The only other evidence of Osedax worms in the fossil record was found off the coast of Washington state, US, last year.
WHAT IS A WHALE FALL?
- When whales die they sometimes wash up on shore but the majority fall to the seabed in the deep ocean
- For organisms living at these depths a 'whale fall' is a banquet, attracting the attention of sharks and worms alike
- The carcasses can support diverse communities for decades
Mr Higgs, a PhD student at the University of Leeds, was investigating Osedax worms for his studies with scientists at the Natural History Museum, London and made contact with staff at the University of Florence's Museum of Natural History in Italy.
Staff had previously discovered a whale fossil surrounded by other fossilised organisms that suggested an ecosystem had developed around the carcass.
These 'whale falls' provide ideal conditions for bone-eating worms so Mr Higgs travelled to Italy to investigate the fossils.
"We didn't find any [traces] on that whale skeleton in particular... but I spent a week there searching through all their collections and I eventually found this bone in a dusty box," Mr Higgs told BBC Nature.
"This bone had been collected in 1875 so it had been in the collection for ages just gathering dust. It wasn't a very good whale specimen so it never really got put out on display," he said, explaining that pristine examples are more often sought for identification.
But the damage to the bone was familiar to Mr Higgs and back in London his suspicions were confirmed using the Natural History Museum's micro-CT scanner to investigate the fossil in detail.
"Fossils of worms are really rare. We don't know a lot about their fossil record because they're soft animals," he said.
"But, because these particular worms leave characteristic borings, we can trace them."Zombie nickname
Osedax worms do not have a mouth or gut but invade bones with fleshy root tissues to extract nutrients, earning them the "zombie" nickname.
They bore into bones leaving distinctive bulb-shaped cavities that are not made by any other species.
This group of worms were first discovered in 2002 and have been recorded in the Pacific and Atlantic oceans but not the Mediterranean Sea.
The descriptively named bone-eating snot-flower worm (Osedax mucofloris) was discovered off the coast of Sweden, also by scientists from the Natural History Museum, London.

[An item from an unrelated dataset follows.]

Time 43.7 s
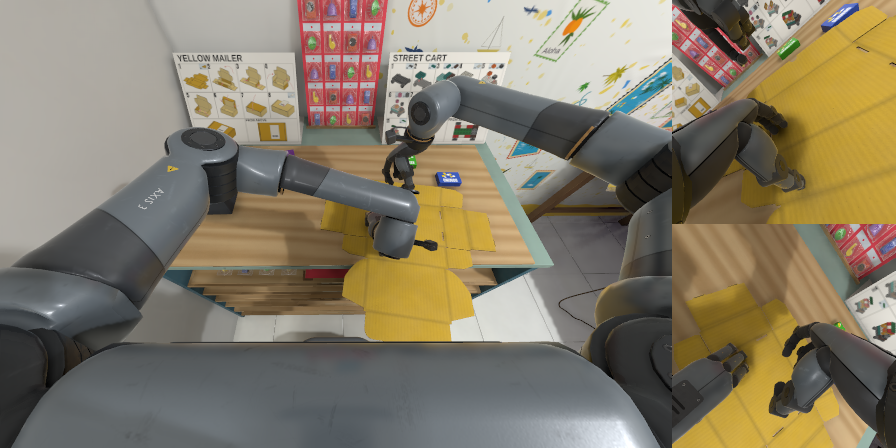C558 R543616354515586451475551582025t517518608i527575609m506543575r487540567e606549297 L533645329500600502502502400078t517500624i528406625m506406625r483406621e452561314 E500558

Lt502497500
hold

However, the boreholes made by this species differ in shape from those found in the fossil.
Rather than simply the same species in a different location, Mr Higgs suggests there could be an as-yet unidentified species of Osedax living in the Mediterranean Sea that evolved from the animals that left the fossilised traces.
"It's just a matter of looking... but it's not very often you come across a dead whale at the bottom of the sea floor," he added.